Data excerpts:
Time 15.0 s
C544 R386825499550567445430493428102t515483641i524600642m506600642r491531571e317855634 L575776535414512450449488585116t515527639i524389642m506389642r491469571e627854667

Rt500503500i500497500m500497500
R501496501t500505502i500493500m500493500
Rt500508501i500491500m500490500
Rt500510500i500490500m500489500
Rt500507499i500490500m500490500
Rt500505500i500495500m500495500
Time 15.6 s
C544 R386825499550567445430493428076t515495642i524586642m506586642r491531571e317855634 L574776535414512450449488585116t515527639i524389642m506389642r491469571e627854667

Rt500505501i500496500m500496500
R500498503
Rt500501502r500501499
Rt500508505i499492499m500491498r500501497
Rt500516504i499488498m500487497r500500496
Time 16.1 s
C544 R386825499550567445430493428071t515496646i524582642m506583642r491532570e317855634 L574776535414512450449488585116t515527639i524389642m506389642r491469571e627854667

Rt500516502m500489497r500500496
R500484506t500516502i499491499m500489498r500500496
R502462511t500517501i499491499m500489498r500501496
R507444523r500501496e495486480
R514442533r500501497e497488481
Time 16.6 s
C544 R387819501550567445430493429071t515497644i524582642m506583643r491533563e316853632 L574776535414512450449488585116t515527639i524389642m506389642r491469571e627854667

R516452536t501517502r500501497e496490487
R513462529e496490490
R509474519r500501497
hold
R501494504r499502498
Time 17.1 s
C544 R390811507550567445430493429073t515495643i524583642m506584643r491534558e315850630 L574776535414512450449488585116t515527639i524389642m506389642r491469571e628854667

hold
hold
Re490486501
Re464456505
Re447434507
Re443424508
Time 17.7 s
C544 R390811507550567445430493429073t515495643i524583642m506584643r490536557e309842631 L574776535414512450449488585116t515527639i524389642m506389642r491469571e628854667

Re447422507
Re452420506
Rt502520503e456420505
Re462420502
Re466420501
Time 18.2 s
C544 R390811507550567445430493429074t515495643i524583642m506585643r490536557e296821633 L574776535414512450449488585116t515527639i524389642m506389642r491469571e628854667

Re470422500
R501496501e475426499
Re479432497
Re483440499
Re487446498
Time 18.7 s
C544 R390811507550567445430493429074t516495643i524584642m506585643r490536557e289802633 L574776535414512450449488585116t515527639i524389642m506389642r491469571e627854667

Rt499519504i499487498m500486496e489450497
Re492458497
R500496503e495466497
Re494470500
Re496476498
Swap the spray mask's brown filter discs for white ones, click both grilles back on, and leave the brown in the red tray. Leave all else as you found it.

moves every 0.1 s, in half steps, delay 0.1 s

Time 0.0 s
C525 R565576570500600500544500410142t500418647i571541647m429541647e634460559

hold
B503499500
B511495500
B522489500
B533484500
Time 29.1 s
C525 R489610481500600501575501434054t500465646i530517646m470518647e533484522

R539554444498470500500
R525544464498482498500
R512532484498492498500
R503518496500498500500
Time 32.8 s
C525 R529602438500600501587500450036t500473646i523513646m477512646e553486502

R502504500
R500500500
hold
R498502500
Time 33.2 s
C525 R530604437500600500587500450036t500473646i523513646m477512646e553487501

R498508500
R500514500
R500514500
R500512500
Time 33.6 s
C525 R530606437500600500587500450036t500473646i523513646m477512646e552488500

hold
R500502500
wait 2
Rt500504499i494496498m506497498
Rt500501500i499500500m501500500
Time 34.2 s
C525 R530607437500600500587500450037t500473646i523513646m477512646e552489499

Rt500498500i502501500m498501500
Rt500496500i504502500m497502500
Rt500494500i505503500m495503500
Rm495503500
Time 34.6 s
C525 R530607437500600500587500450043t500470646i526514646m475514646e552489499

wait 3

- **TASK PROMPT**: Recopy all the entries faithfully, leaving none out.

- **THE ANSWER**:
Time 15.0 s
C544 R386825499550567445430493428102t515483641i524600642m506600642r491531571e317855634 L575776535414512450449488585116t515527639i524389642m506389642r491469571e627854667

Rt500503500i500497500m500497500
R501496501t500505502i500493500m500493500
Rt500508501i500491500m500490500
Rt500510500i500490500m500489500
Rt500507499i500490500m500490500
Rt500505500i500495500m500495500
Time 15.6 s
C544 R386825499550567445430493428076t515495642i524586642m506586642r491531571e317855634 L574776535414512450449488585116t515527639i524389642m506389642r491469571e627854667

Rt500505501i500496500m500496500
R500498503
Rt500501502r500501499
Rt500508505i499492499m500491498r500501497
Rt500516504i499488498m500487497r500500496
Time 16.1 s
C544 R386825499550567445430493428071t515496646i524582642m506583642r491532570e317855634 L574776535414512450449488585116t515527639i524389642m506389642r491469571e627854667

Rt500516502m500489497r500500496
R500484506t500516502i499491499m500489498r500500496
R502462511t500517501i499491499m500489498r500501496
R507444523r500501496e495486480
R514442533r500501497e497488481
Time 16.6 s
C544 R387819501550567445430493429071t515497644i524582642m506583643r491533563e316853632 L574776535414512450449488585116t515527639i524389642m506389642r491469571e627854667

R516452536t501517502r500501497e496490487
R513462529e496490490
R509474519r500501497
hold
R501494504r499502498
Time 17.1 s
C544 R390811507550567445430493429073t515495643i524583642m506584643r491534558e315850630 L574776535414512450449488585116t515527639i524389642m506389642r491469571e628854667

hold
hold
Re490486501
Re464456505
Re447434507
Re443424508
Time 17.7 s
C544 R390811507550567445430493429073t515495643i524583642m506584643r490536557e309842631 L574776535414512450449488585116t515527639i524389642m506389642r491469571e628854667

Re447422507
Re452420506
Rt502520503e456420505
Re462420502
Re466420501
Time 18.2 s
C544 R390811507550567445430493429074t515495643i524583642m506585643r490536557e296821633 L574776535414512450449488585116t515527639i524389642m506389642r491469571e628854667

Re470422500
R501496501e475426499
Re479432497
Re483440499
Re487446498
Time 18.7 s
C544 R390811507550567445430493429074t516495643i524584642m506585643r490536557e289802633 L574776535414512450449488585116t515527639i524389642m506389642r491469571e627854667

Rt499519504i499487498m500486496e489450497
Re492458497
R500496503e495466497
Re494470500
Re496476498
Swap the spray mask's brown filter discs for white ones, click both grilles back on, and leave the brown in the red tray. Leave all else as you found it.

moves every 0.1 s, in half steps, delay 0.1 s

Time 0.0 s
C525 R565576570500600500544500410142t500418647i571541647m429541647e634460559

hold
B503499500
B511495500
B522489500
B533484500
Time 29.1 s
C525 R489610481500600501575501434054t500465646i530517646m470518647e533484522

R539554444498470500500
R525544464498482498500
R512532484498492498500
R503518496500498500500
Time 32.8 s
C525 R529602438500600501587500450036t500473646i523513646m477512646e553486502

R502504500
R500500500
hold
R498502500
Time 33.2 s
C525 R530604437500600500587500450036t500473646i523513646m477512646e553487501

R498508500
R500514500
R500514500
R500512500
Time 33.6 s
C525 R530606437500600500587500450036t500473646i523513646m477512646e552488500

hold
R500502500
wait 2
Rt500504499i494496498m506497498
Rt500501500i499500500m501500500
Time 34.2 s
C525 R530607437500600500587500450037t500473646i523513646m477512646e552489499

Rt500498500i502501500m498501500
Rt500496500i504502500m497502500
Rt500494500i505503500m495503500
Rm495503500
Time 34.6 s
C525 R530607437500600500587500450043t500470646i526514646m475514646e552489499

wait 3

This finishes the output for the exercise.